Table 4 Detailed properties of the found Pareto-optimal solutions

Notably, Pareto solutions \(P_{2}\) and \(P_{3}\), despite belonging to a concave region of the front, have been correctly determined by our procedures. This clearly indicates the advantage of the employed scalarized achievement function defined in Eq. (34) rather than the typical weighting method, which would have been unable to obtain such solutions. Moreover, solution \(P_{5}\) is nearly dominant over \(P_{6}\), with a significant reduction of \(\approx 0.135\%\) in efficiency losses (from \(0.890\%\) to \(0.755\%\)) and only a negligible increase in \(\text{RMS}(H_{\text{LTE}})\) (from \(0.76\,\mu\)rad to \(1.23\,\mu\)rad).

It is worth noting that simultaneous minimization of maximum contact pressure (\(p_{\text{max}}\)) and efficiency losses (\(\text{e}_{\text{L}}\)) would have resulted in a qualitatively similar Pareto front, indeed confirming their conflicting nature. Intuitively, contact pattern localization to minimize efficiency losses leads inevitably to higher maximum contact pressure. However, the same cannot be concluded when considering \(\text{RMS}(H_{\text{LTE}})\) and \(p_{\text{max}}\). Their correlation appears to be more subtle and unpredictable as the minimum of the \(\text{RMS}(H_{\text{LTE}})\) is not necessarily associated with conjugate mating surfaces, since elastic tooth contact and bending deflections play a significant role.

Fig. 12
figure 12

Scaled Pareto front for the two conflicting objectives \(\text{RMS}\left(H_{\text{LTE}}\right)\), root mean square of the first three harmonics of the loaded transmission error (LTE) (\(\upmu\)rad), [vertical axis] and \(\text{e}_{\text{L}}\), efficiency loss (\(\%\)), [horizontal axis]

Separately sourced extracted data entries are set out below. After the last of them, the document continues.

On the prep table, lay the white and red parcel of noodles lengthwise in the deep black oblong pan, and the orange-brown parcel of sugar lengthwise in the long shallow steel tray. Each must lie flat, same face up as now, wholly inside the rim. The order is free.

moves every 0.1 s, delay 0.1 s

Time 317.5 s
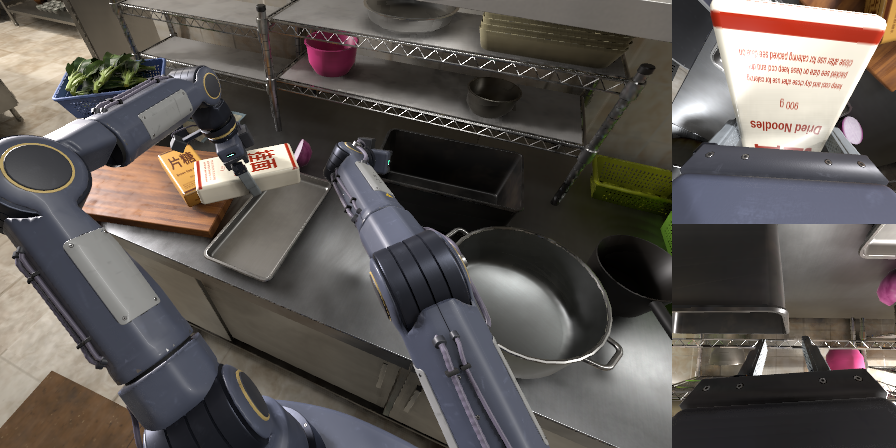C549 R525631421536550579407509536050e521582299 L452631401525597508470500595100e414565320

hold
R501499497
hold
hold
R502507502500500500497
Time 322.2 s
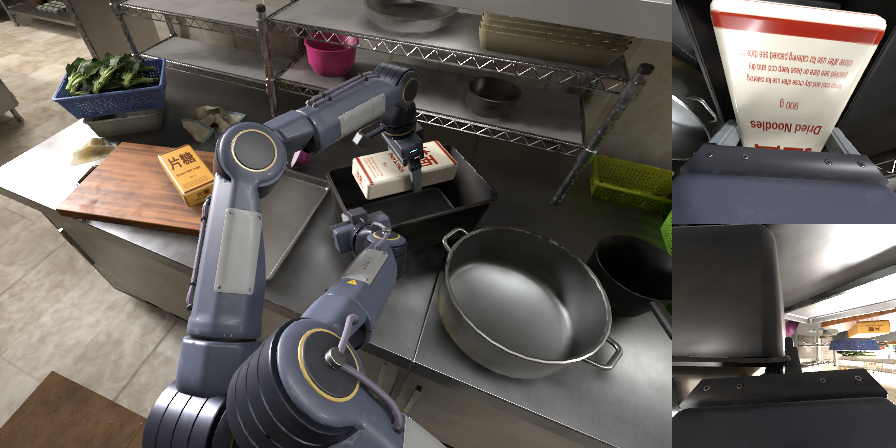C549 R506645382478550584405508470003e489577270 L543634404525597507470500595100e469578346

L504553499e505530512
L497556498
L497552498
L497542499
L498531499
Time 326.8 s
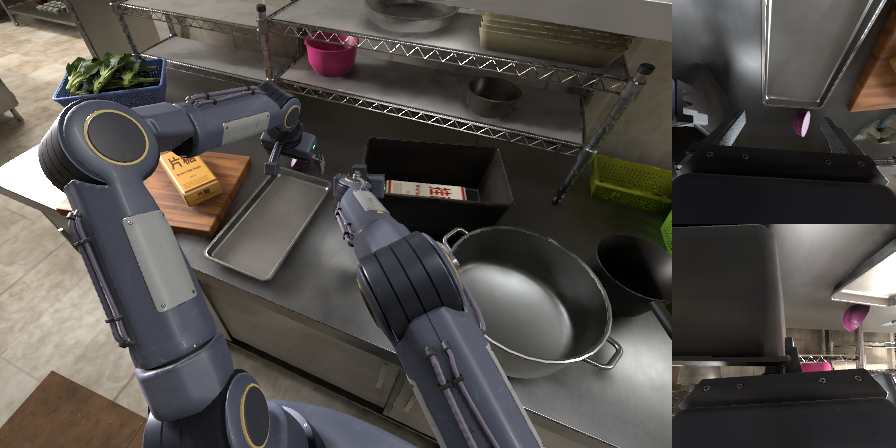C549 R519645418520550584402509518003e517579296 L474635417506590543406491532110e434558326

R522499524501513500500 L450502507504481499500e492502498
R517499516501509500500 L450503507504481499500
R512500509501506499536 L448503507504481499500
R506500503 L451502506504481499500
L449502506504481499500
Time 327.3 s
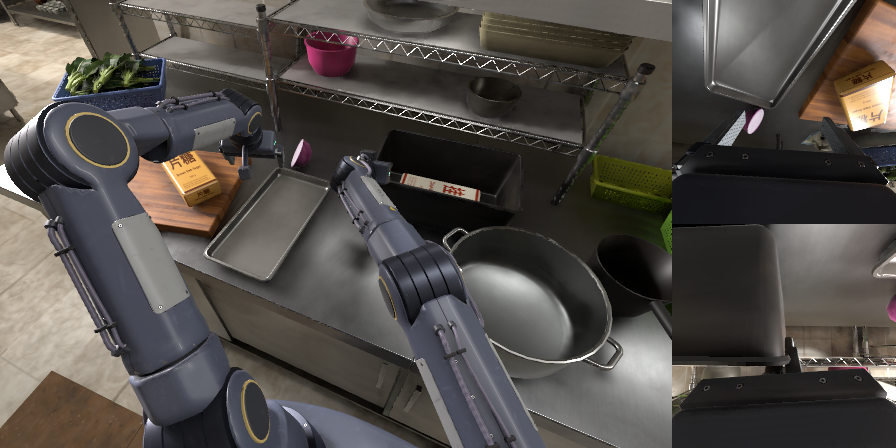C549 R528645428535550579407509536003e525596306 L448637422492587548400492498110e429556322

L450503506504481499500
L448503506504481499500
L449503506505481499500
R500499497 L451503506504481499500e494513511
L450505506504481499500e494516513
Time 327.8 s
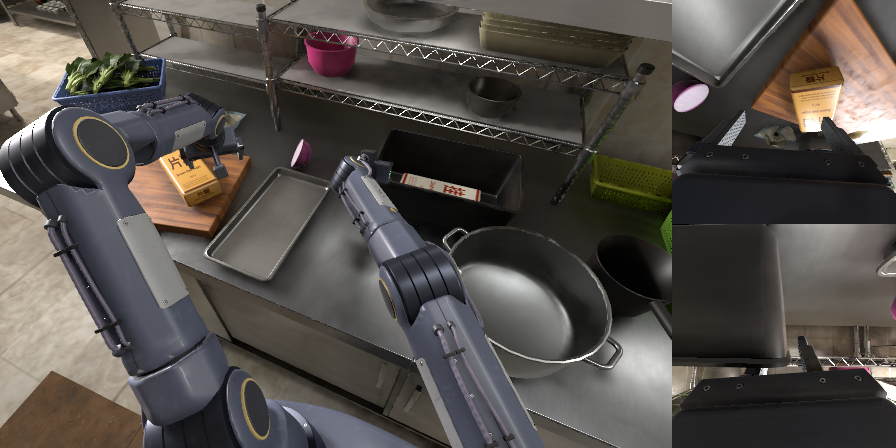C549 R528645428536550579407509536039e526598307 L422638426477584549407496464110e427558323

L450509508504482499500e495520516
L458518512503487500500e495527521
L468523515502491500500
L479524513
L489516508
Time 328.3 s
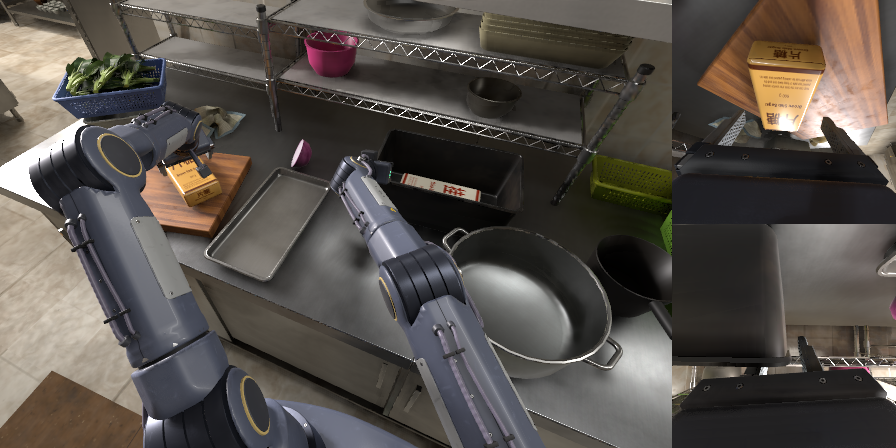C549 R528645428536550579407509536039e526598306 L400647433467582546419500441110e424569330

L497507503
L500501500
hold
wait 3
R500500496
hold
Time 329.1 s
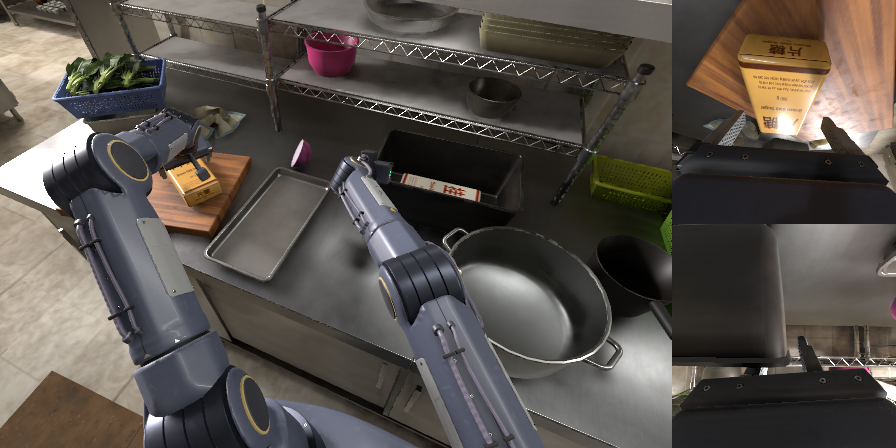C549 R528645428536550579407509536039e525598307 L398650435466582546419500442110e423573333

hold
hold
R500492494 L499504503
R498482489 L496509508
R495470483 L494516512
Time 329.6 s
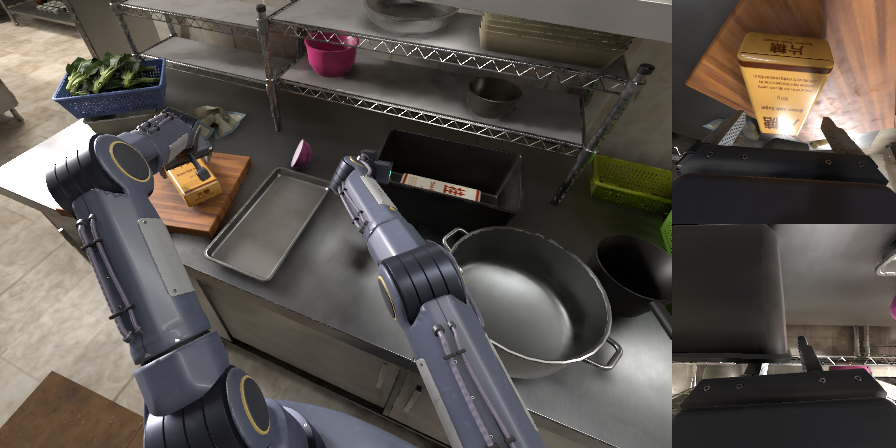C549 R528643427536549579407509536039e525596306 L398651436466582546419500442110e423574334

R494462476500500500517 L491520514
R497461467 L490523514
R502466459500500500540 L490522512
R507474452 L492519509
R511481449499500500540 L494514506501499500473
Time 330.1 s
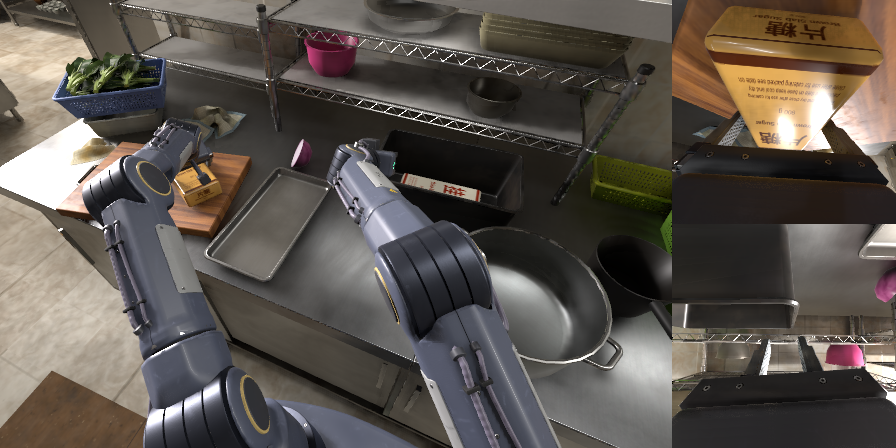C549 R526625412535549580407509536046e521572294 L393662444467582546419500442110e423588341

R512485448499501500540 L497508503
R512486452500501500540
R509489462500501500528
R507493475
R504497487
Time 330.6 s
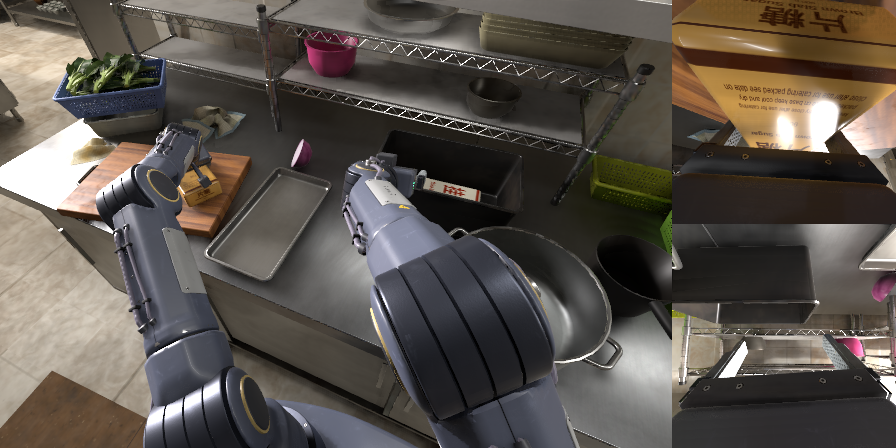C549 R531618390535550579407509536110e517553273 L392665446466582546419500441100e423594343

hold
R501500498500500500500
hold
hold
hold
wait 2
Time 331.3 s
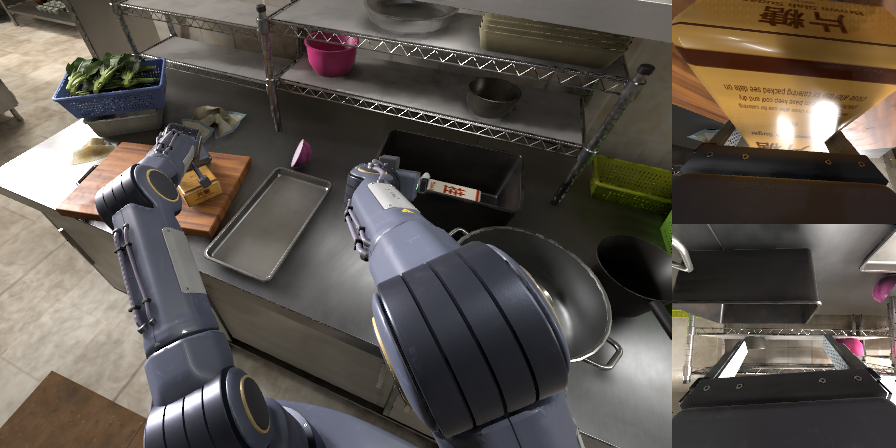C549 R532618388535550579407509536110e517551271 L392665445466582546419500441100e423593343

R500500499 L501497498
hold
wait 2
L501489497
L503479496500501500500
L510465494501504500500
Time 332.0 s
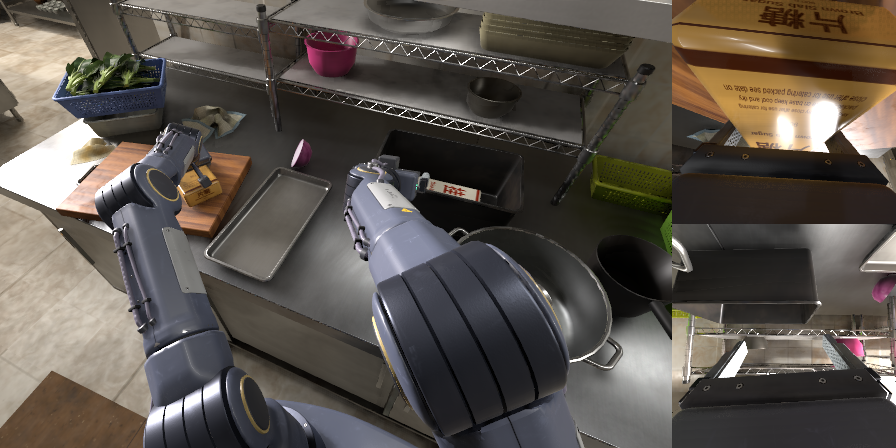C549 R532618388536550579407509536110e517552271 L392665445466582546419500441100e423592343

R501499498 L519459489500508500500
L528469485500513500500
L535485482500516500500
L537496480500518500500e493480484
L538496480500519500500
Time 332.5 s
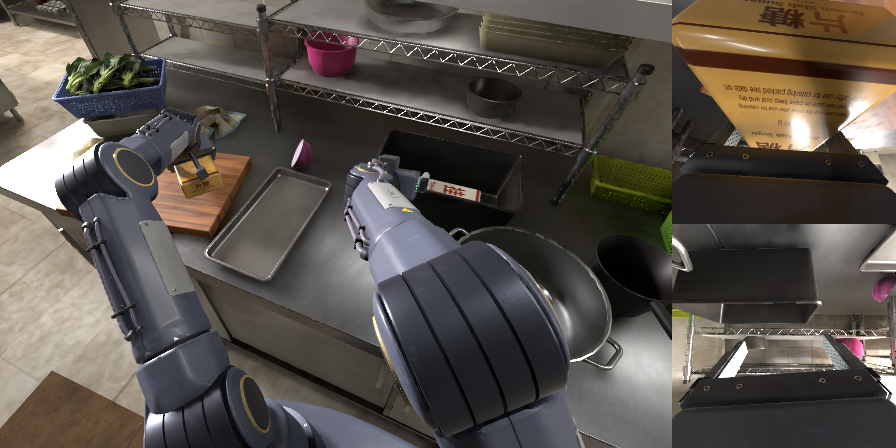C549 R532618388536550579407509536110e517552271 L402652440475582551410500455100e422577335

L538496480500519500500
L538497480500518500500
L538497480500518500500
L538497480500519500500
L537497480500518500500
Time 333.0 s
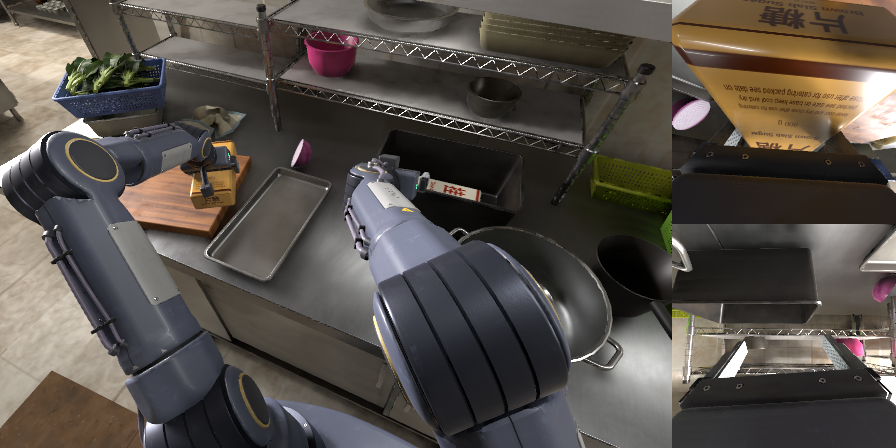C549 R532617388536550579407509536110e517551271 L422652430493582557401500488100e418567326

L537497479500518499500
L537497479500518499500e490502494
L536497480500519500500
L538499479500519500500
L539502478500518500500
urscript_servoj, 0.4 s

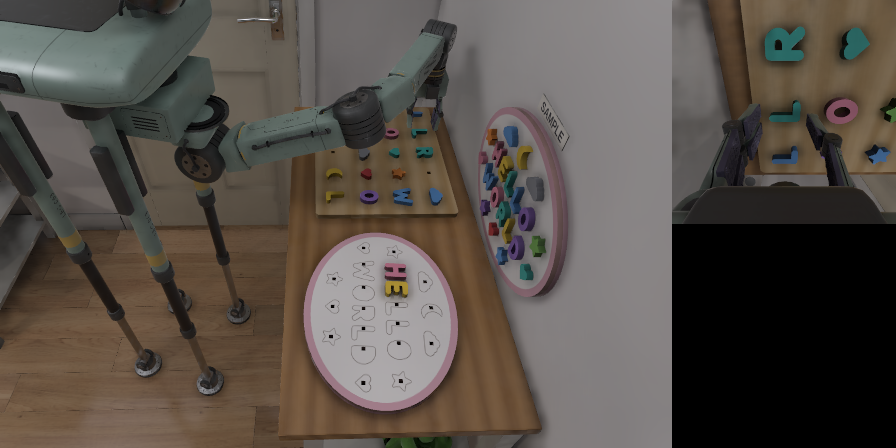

If preventing gear pitting is a major concern, \(P_{6}\) could be the best solution, although it presents significant efficiency losses. Solutions \(P_{2}\) to \(P_{5}\) provide a good compromise between efficiency, LTE, and contact pressures. However, \(P_{1}\) may pose an increased risk of gear pitting, but it may be the optimal solution for gears with very good surface finish and advanced heat treatments, since it maximizes efficiency.

5 Conclusions

In this paper, an automatic methodology to explore Pareto-optimal designs of bevel gears has been presented. Concurrent minimization of two conflicting objectives, namely NVH level and frictional losses, was demonstrated. In the first part, a semi-empirical model to estimate frictional power losses under elasto-hydrodynamic lubrication was described, which has been coupled to a state-of-the-art loaded tooth contact analysis tool to obtain accurate predictions of the instantaneous load during meshing. The automatic design relied on a multi-objective optimization approach, where the design variables are represented by few coefficients of a polynomial basis employed to define the tooth flank ease-off topography. Manufacturability constraints were considered by a properly devised mechanism that allows to project the polynomial modifications onto the feasible set of the machine-tool envelopes. The frictional losses were evaluated with the aforementioned model, whereas the NVH level was measured by the loaded transmission error, directly available from the simulation tool. The contact pressures, limited by the material properties, were properly included as nonlinear constraints in the optimization problem from the outset. Application to a test case involving the design of a spiral bevel gearset has revealed that our methodology allows the designer to find multiple Pareto-optimal solutions in a systematic and automatic manner. We believe that the availability of a tool that can present a range of solutions, enabling the designer to choose the most appropriate one based on the unique requirements of the given application, represents a significant advancement in the design of robust, low-noise, and highly efficient gears.

Future research will be devoted to obtaining robust solutions which also account for multiple operating loads and corresponding misalignments.